Notably, an increasing number of studies has revealed that the intestinal microbiota in both mice and humans exhibit diurnal oscillations in composition and activity, and that these rhythms are impaired by the ablation of host molecular clock components or the induction of jet lag, leading to gut dysbiosis and altered feeding rhythms [37,152,153,154]. The potential systemic impact of a dysregulated microbiome was further shown in a subsequent study indicating that the diurnal rhythmicity of the microbiota drives the global programming of host circadian transcriptional, epigenetic, and metabolite oscillations [90]. Interestingly, Chambon and colleagues from the analysis of large intestine showed that depletion of microbiota profoundly disrupts circadian clock in intestinal epithelial cells (IECs), leading to altering corticosteroids levels and consequent metabolic disorders [155]. This suggests a reciprocal influence between the gut epithelium of the host and the microbiota for each other’s physiology that contributes to additional system-wide cyclic homeostasis. In line with these studies, Kuang et al. recently reported that cyclically induced expression of histone deacetylase 3 (HDAC3) in gut epithelial cells mediates the diurnal programming of the host’s metabolism by the intestinal microbiota, the lack of which leads to diet-induced obesity [156]. Given the systemic modulation of both brain and peripheral clock functions by gut microbiome metabolites [157], it is plausible that the above pathological impact of mistimed feeding is associated, in part, with dysregulated gut-microbiome products. Together, these findings underscore the physiological and pathological significance of peripheral entrainment of host circadian systems in response to multiple internal and external cues.

Emerging studies suggest that multiple metabolic or nutritional components, such as redox cofactors, gases, and ions, are not only circadian-regulated components, but can also act as timing cues to regulate circadian physiology via reciprocal feedback mechanisms (Figure 1). Descriptions of some of these factors and their roles in circadian rhythms and disorders are detailed below.
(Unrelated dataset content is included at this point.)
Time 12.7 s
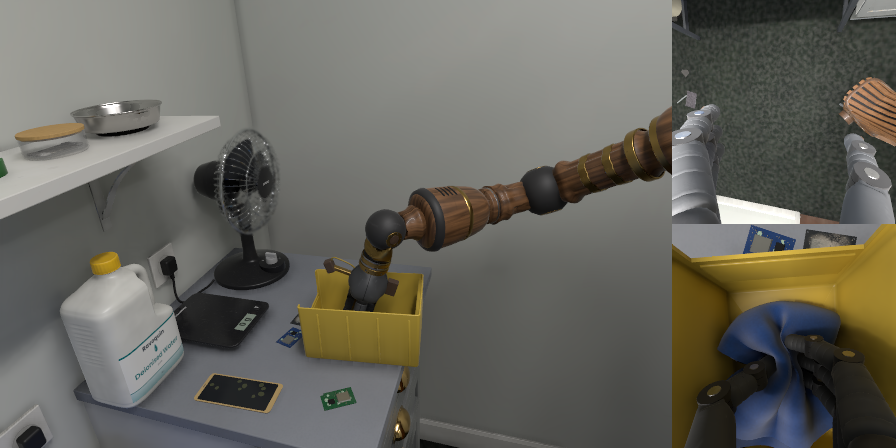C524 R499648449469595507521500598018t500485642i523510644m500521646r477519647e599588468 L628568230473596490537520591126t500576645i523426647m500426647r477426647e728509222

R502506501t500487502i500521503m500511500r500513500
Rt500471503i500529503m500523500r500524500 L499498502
In recent decades, extensive chronobiological research has expanded our understanding of the functional roles and mechanisms of the circadian clockwork in human health and diseases. Thus, research trends in chronobiology have undergone a paradigm shift in many ways, particularly changing from hierarchical models to more integrated ones for understanding the circadian clock mechanism. In this regard, the overall evidence points to bidirectional crosstalk between transcriptional and metabolic rhythms, neuronal and glial clocks, SCN and non-SCN clocks, as well as brain and peripheral clocks (Figure 1, Figure 2). Our growing knowledge of the interactive nature of clock regulatory systems is expected to not only diversify our understanding of circadian physiology and pathophysiology but also increase our capacity to harness chronobiological knowledge to improve the prevention and treatment of multiple circadian-related disorders.